Many of us spend a lot of years amassing a war chest of money for retirement. As we approach retirement, though, an important question surfaces: How much of your nest egg can you withdraw each year in order to make your money last for the rest of your life? One of the most common answers to that question is 4%. It might be best to forget the 4% retirement rule, though, since there's a better way to approach your savings.

## What the 4% rule is

Let's back up a bit and explain just what the 4% rule is. It was introduced by financial advisor Bill Bengen in 1994 and was made famous in a study by several professors at Trinity University a few years later. The rule says you can withdraw 4% of your nest egg in your first year of retirement and then adjust future withdrawals for inflation. This withdrawal strategy assumes a portfolio of 60% in stocks and 40% in bonds, and it's designed to make your money last through 30 years of retirement.

Here's how it works: Imagine you've socked away \$500,000 by the time you retire at age 65. In your first year, you can withdraw 4%, or \$20,000. In year two, you'll need to adjust that rate by inflation. Let's say inflation over the past year was at its long-term historic rate of 3%. You'll now multiply your \$20,000 withdrawal by 1.03, and you'll get your second year's withdrawal amount: \$20,600. The following year, if inflation is still around 3%, you'll multiply that by 1.03 and get your next withdrawal amount: \$21,218.

Image source: Bev Sykes via Flickr.

## Why the 4% rule is problematic

That's all fine, but there are several reasons you should think twice before subscribing to the 4% rule. For starters, you might want to have a different asset allocation than various 4%-rule models employ, such as the 60-40 split. If you have, say, 75% of your portfolio in stocks, the rule doesn't apply to that.

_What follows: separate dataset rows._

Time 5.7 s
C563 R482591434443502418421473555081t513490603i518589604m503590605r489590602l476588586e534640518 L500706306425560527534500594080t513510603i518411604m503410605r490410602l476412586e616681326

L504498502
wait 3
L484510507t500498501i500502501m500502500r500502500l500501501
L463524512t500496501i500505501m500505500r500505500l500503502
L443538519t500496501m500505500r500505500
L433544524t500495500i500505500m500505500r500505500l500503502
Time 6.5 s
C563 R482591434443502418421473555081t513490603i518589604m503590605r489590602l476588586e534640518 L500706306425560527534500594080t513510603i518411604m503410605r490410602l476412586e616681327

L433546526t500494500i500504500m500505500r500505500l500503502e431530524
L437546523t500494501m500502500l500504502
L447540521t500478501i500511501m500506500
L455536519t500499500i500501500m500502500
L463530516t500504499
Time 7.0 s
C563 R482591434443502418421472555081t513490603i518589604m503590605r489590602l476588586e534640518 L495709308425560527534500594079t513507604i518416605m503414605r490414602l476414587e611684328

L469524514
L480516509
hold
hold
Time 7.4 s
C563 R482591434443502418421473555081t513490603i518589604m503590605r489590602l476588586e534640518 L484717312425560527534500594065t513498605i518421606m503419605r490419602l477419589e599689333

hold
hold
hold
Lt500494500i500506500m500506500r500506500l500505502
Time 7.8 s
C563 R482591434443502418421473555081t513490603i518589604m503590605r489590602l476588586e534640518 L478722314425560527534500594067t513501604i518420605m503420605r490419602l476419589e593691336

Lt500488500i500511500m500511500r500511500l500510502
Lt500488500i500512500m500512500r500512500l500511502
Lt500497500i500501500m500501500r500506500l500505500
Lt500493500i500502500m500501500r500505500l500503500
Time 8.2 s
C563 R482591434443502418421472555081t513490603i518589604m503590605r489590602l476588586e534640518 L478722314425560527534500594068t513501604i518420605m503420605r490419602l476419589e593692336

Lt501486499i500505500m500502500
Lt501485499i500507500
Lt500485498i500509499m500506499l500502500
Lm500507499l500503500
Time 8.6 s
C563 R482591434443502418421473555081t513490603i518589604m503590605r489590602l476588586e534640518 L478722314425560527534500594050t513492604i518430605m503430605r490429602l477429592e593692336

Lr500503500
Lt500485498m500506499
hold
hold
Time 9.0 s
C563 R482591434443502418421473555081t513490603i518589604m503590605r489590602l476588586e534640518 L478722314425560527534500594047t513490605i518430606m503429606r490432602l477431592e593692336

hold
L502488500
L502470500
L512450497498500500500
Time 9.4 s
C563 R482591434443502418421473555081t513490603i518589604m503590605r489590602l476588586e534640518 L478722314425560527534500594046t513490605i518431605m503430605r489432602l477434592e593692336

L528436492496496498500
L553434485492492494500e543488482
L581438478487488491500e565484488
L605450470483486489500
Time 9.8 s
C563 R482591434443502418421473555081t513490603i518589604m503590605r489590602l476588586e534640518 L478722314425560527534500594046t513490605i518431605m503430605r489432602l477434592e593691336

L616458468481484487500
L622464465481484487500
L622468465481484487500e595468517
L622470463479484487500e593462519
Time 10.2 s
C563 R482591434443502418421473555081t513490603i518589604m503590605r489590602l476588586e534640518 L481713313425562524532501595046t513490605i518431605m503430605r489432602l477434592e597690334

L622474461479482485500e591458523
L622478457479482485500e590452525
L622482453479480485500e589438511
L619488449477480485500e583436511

History is a factor, too, because the rule was created more than 20 years ago, when interest rates were higher. That meant the fixed-income portion of people's portfolios isn't producing as much income as it used to, and it will be less able to replenish funds withdrawn each year.

Then there are life spans, which have been getting longer. The 4% rule aims to make your money last for 30 years, but if you retire at 62 and live to 96, you might be quite pinched in your last years.

Next, each of us has different financial situations and needs, and every year or set of years in the stock market is different, too. If you plan to follow the rule and withdraw 4% of your nest egg in your first year of retirement, what if the stock market and your portfolio tank by 30% in the year leading up to your retirement? Such things can happen -- the S&P 500 sank by 37% in 2008. If that happens early in your retirement, you'll either be withdrawing far less than you'd planned on, or you'll be depleting your nest egg faster.